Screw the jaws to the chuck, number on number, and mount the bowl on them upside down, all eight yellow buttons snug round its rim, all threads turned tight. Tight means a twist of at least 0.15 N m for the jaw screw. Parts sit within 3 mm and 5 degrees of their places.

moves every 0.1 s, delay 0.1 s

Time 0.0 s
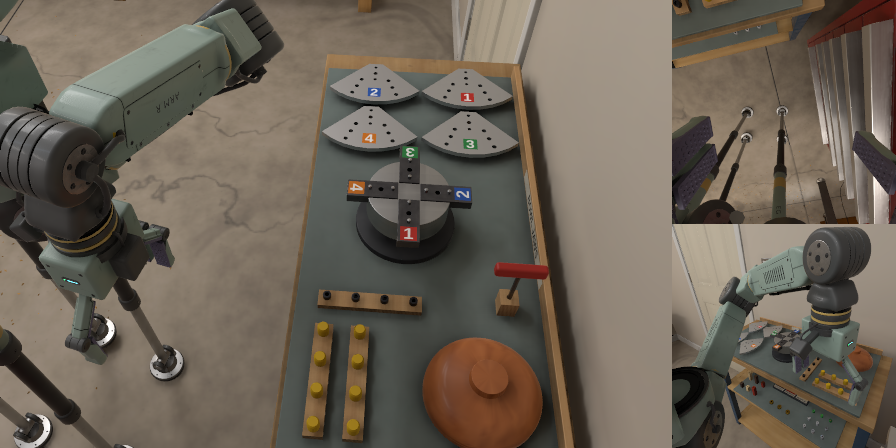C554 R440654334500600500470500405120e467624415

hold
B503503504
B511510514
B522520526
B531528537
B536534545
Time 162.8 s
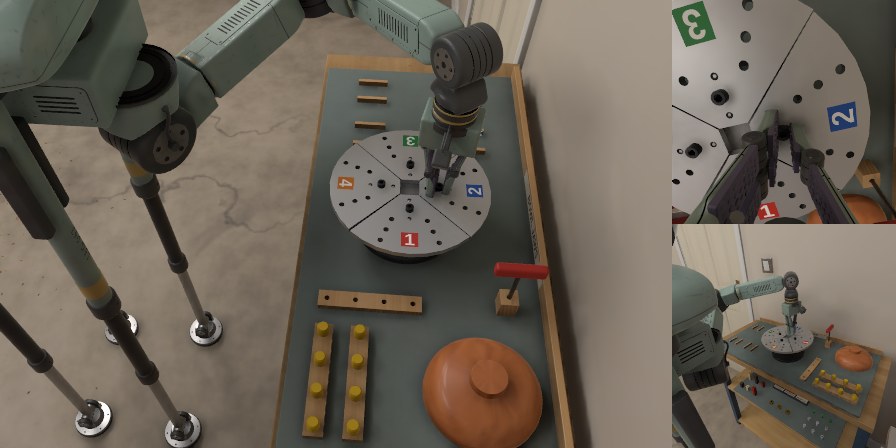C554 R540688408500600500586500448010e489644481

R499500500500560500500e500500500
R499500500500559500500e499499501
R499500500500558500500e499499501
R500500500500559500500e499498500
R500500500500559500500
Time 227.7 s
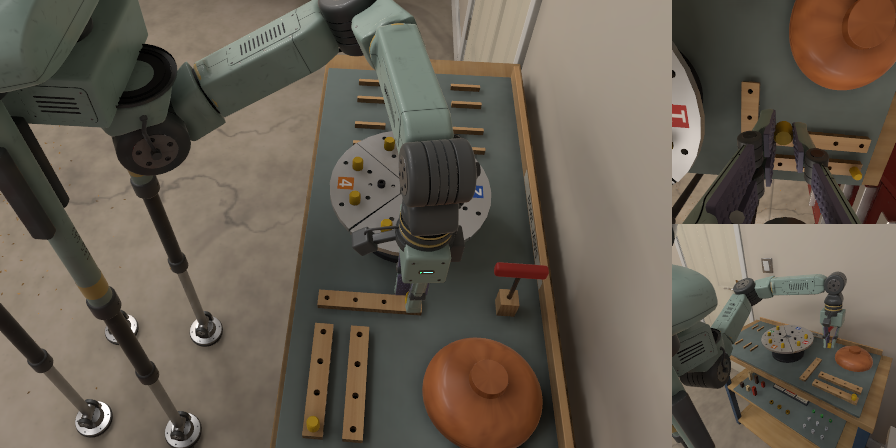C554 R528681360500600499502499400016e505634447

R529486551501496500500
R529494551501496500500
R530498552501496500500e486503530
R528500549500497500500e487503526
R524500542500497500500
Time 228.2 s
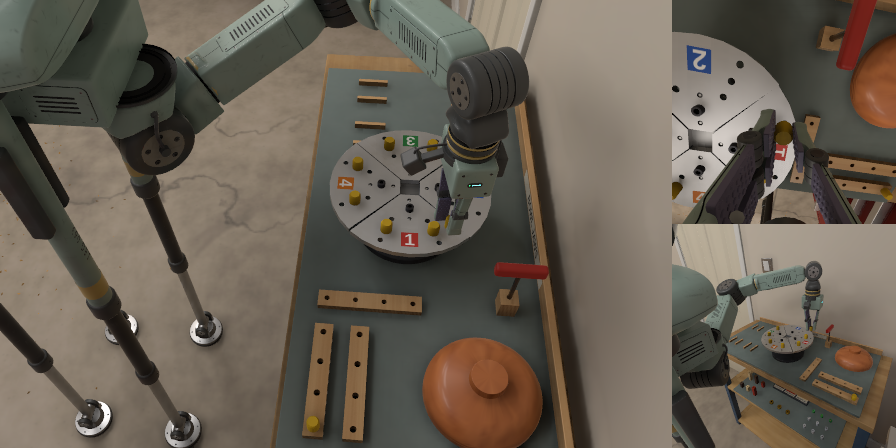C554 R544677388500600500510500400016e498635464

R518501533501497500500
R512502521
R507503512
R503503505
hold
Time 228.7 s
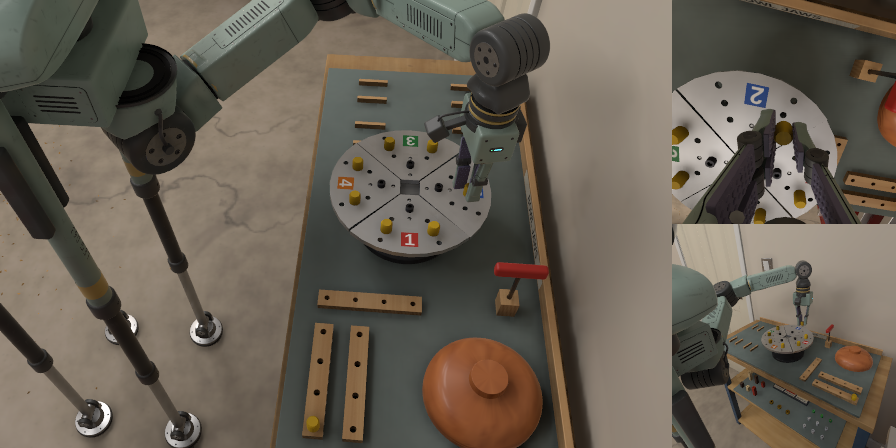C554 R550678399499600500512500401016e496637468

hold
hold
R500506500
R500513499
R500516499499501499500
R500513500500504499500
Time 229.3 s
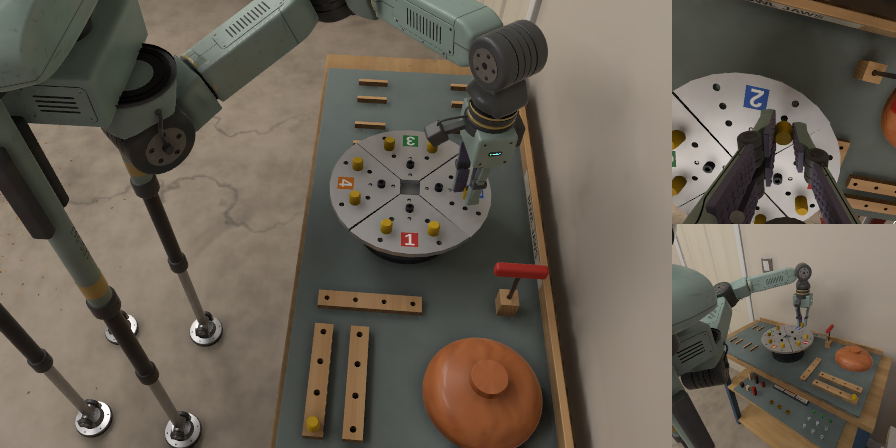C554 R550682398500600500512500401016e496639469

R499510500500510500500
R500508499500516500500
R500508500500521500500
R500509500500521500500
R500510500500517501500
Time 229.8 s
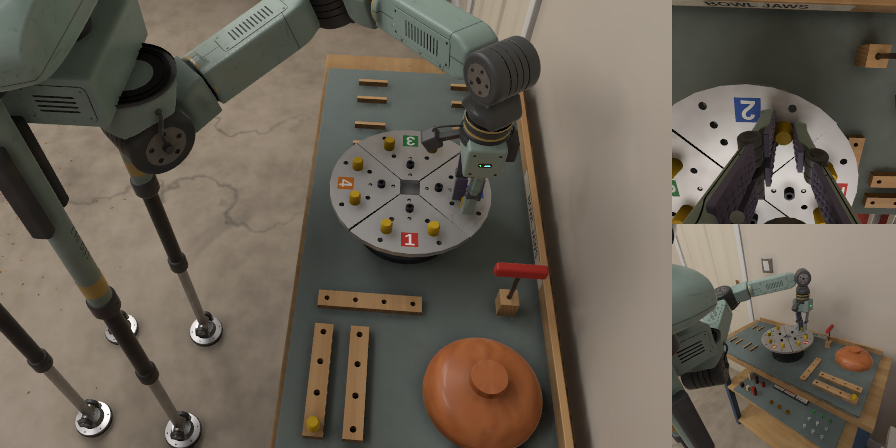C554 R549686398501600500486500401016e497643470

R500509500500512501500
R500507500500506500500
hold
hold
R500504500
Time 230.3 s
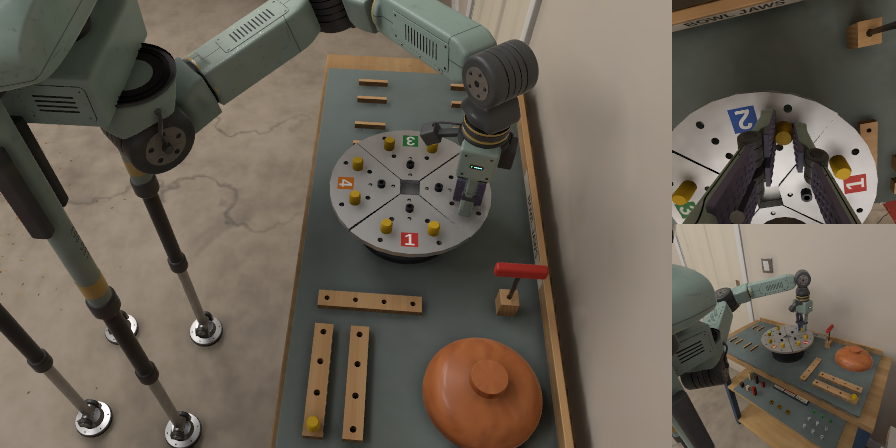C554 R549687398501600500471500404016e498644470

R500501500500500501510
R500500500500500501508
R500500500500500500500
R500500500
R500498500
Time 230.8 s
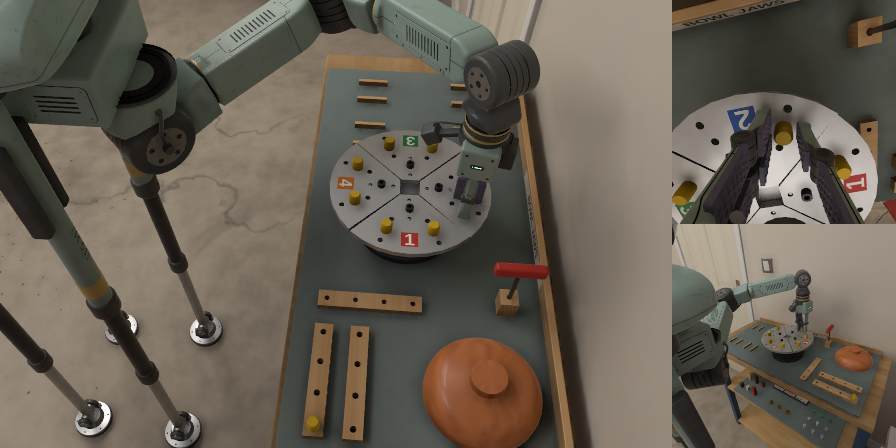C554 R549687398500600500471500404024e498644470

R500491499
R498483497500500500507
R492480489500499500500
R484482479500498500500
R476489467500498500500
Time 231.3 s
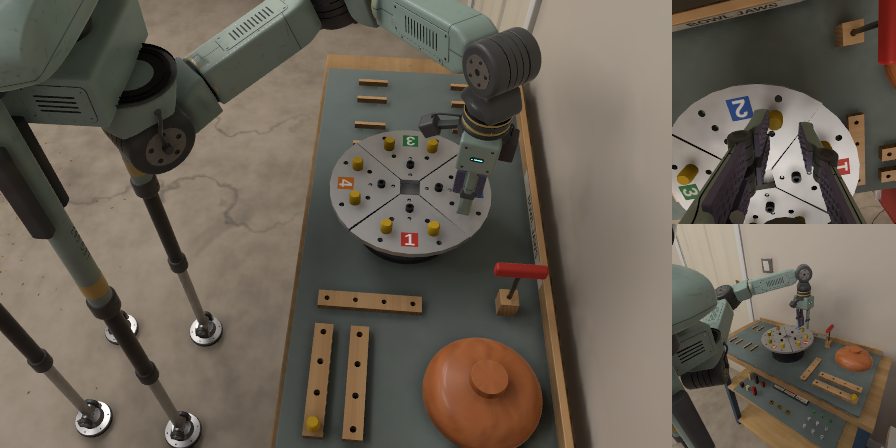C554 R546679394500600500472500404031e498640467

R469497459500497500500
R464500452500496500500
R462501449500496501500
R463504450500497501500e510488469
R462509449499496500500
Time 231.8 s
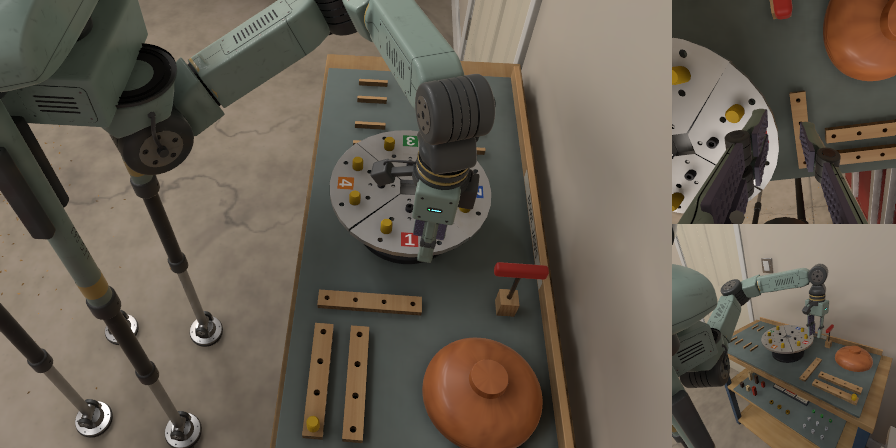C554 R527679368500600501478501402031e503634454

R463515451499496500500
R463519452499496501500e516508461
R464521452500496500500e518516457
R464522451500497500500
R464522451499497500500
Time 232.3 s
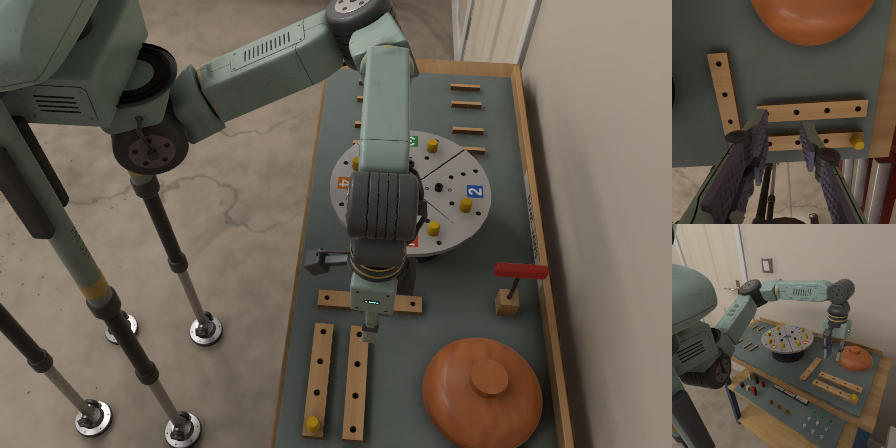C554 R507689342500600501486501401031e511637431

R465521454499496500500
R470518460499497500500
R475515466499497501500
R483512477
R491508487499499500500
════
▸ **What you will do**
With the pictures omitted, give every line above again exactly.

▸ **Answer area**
Screw the jaws to the chuck, number on number, and mount the bowl on them upside down, all eight yellow buttons snug round its rim, all threads turned tight. Tight means a twist of at least 0.15 N m for the jaw screw. Parts sit within 3 mm and 5 degrees of their places.

moves every 0.1 s, delay 0.1 s

Time 0.0 s
C554 R440654334500600500470500405120e467624415

hold
B503503504
B511510514
B522520526
B531528537
B536534545
Time 162.8 s
C554 R540688408500600500586500448010e489644481

R499500500500560500500e500500500
R499500500500559500500e499499501
R499500500500558500500e499499501
R500500500500559500500e499498500
R500500500500559500500
Time 227.7 s
C554 R528681360500600499502499400016e505634447

R529486551501496500500
R529494551501496500500
R530498552501496500500e486503530
R528500549500497500500e487503526
R524500542500497500500
Time 228.2 s
C554 R544677388500600500510500400016e498635464

R518501533501497500500
R512502521
R507503512
R503503505
hold
Time 228.7 s
C554 R550678399499600500512500401016e496637468

hold
hold
R500506500
R500513499
R500516499499501499500
R500513500500504499500
Time 229.3 s
C554 R550682398500600500512500401016e496639469

R499510500500510500500
R500508499500516500500
R500508500500521500500
R500509500500521500500
R500510500500517501500
Time 229.8 s
C554 R549686398501600500486500401016e497643470

R500509500500512501500
R500507500500506500500
hold
hold
R500504500
Time 230.3 s
C554 R549687398501600500471500404016e498644470

R500501500500500501510
R500500500500500501508
R500500500500500500500
R500500500
R500498500
Time 230.8 s
C554 R549687398500600500471500404024e498644470

R500491499
R498483497500500500507
R492480489500499500500
R484482479500498500500
R476489467500498500500
Time 231.3 s
C554 R546679394500600500472500404031e498640467

R469497459500497500500
R464500452500496500500
R462501449500496501500
R463504450500497501500e510488469
R462509449499496500500
Time 231.8 s
C554 R527679368500600501478501402031e503634454

R463515451499496500500
R463519452499496501500e516508461
R464521452500496500500e518516457
R464522451500497500500
R464522451499497500500
Time 232.3 s
C554 R507689342500600501486501401031e511637431

R465521454499496500500
R470518460499497500500
R475515466499497501500
R483512477
R491508487499499500500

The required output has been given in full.